I have daily geo-spatial data over a period of 2 years. The data is in two nc files, each containing 365 days' worth of data. I want to apply a calculation to the data, and then calculate the monthly mean of this for each 12 months of each year across each gridbox.
lons <- 584
lats <- 712
MyValues_ym <- array(0., c(lons, lats, 2, 12))
MyCalculation <- array(0., c(lons, lats, ts)) ## set up data array to fit dailycalculations
MyMonths = c('01','02','03','04','05','06','07','08','09','10','11','12')
ts <- dim(P)[[3]] ## set MyCalculation array coordinates the same as precipitation coordinates
## Dimension of precipitation coordinates: [584L, 712L, 365L]
## calculate MeanMonthly #calculated monthly q0
## Loop over months
for (m in 1:12) {
MyValues_ym[, , y - 1982, m] <- apply(MyCalculation, c(2), mean)
}
This is giving the error:
Error in `[<-`(`*tmp*`, , , y - 1982, m, value = c(NA_real_, NA_real_, :
subscript out of bounds
Any help would be greatly appreciated.
I have tried to use rowMeans
, but this was not calculating the mean for the time dimension of my array.

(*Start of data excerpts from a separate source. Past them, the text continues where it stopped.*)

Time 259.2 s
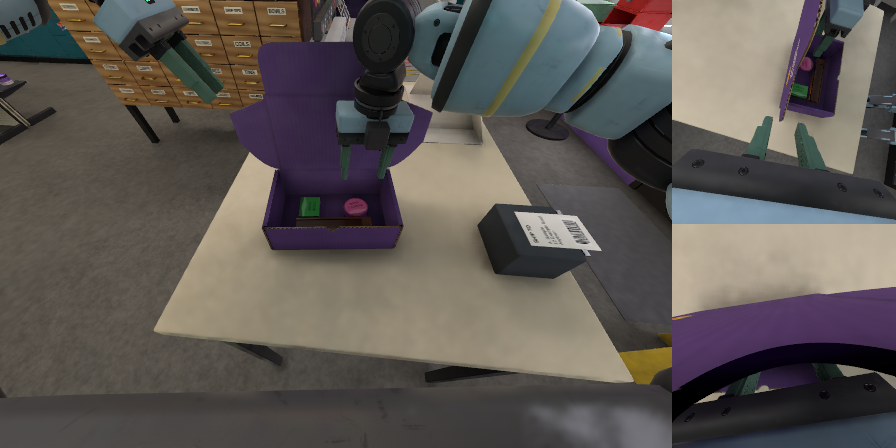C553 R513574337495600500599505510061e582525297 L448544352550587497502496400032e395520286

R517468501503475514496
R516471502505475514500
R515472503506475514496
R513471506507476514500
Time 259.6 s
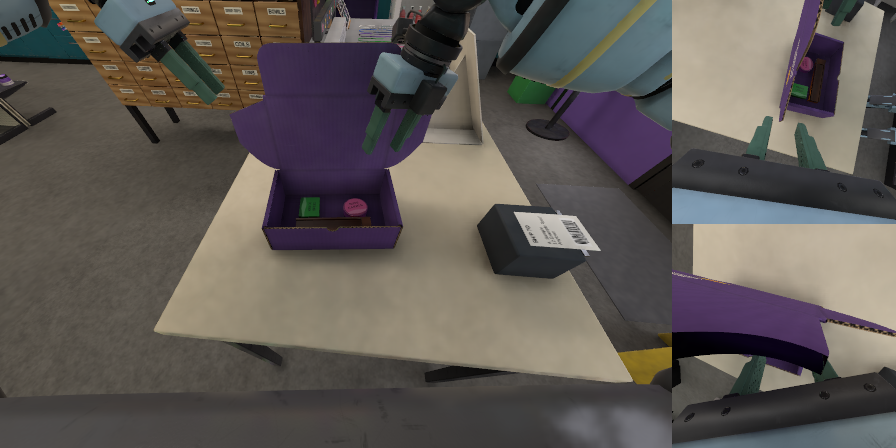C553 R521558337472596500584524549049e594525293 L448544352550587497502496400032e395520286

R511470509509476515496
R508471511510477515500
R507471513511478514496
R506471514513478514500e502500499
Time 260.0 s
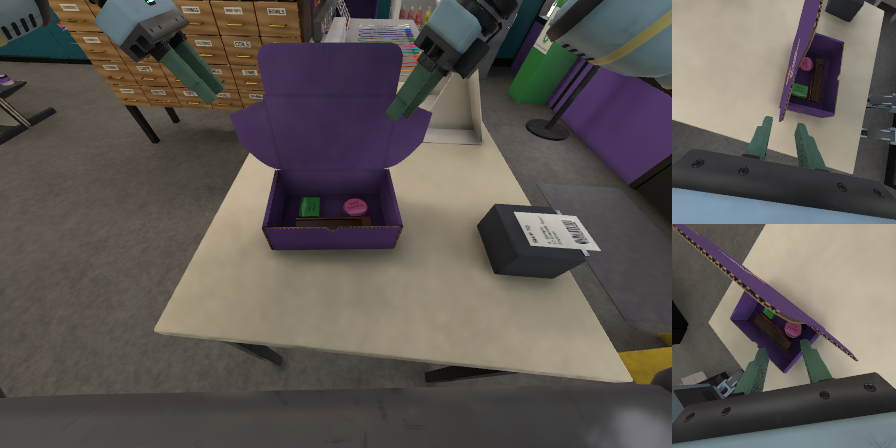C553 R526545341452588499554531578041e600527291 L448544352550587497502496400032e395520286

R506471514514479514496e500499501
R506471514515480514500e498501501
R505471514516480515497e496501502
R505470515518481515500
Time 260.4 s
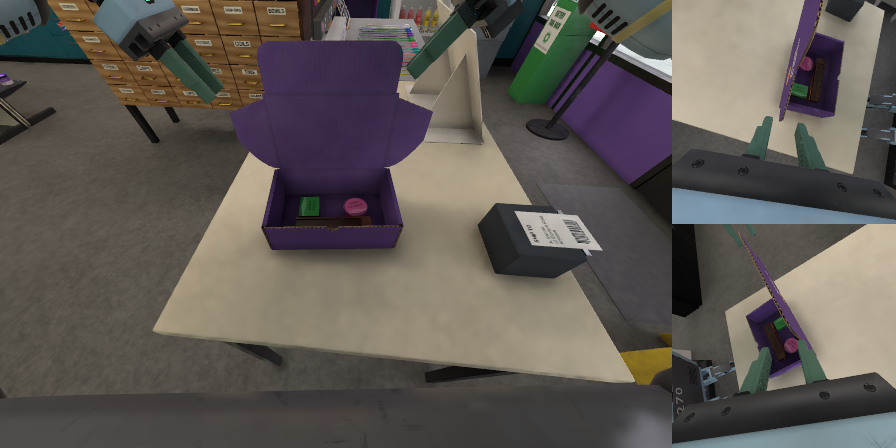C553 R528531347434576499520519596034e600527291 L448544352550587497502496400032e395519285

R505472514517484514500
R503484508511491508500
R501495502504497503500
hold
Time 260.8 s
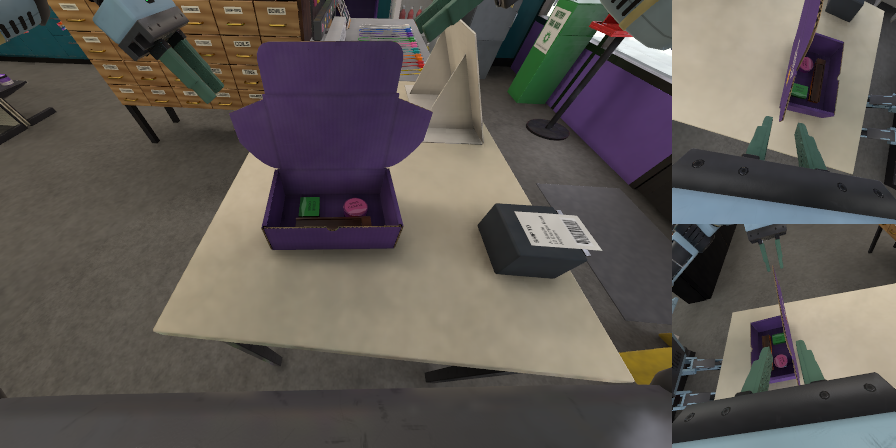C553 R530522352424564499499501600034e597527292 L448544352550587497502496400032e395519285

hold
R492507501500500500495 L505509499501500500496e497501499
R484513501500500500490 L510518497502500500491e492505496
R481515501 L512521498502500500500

I am not sure how to calculate the mean for the particular dimension required.
I tried this with RowMeans:
# Loop over months
for (m in 1:12) {
my_months_yearly <- format(daterange, '%m') == MyMonths[m]
MyValues_ym[,,y-1982,m]=rowMeans(Q0d[,,my_months_yearly], na.rm = TRUE, dims = 2)
EDIT
I have now made a MRE:
lons <- 10
lats <- 10
MyYearlyMonthlyData <- array(0., c(lons,lats,1,12)) ## set up array for monthly calculation
MyCalculationYr1 <- array(runif(1:100), c(lons, lats, 365)) ## set up data array to fit dailycalculations
## set up the date range and months for the loop
start = '1985-01-01'
end = '1985-12-31'
daterange = seq(as.Date(start), as.Date(end), "days")
MyMonths = c('01','02','03','04','05','06','07','08','09','10','11','12')
y=1985
## the loop to generate monthly values of each day of each month for the year
for (m in 1:12) {
blMM <- format(daterange,'%m') == MyMonths[m]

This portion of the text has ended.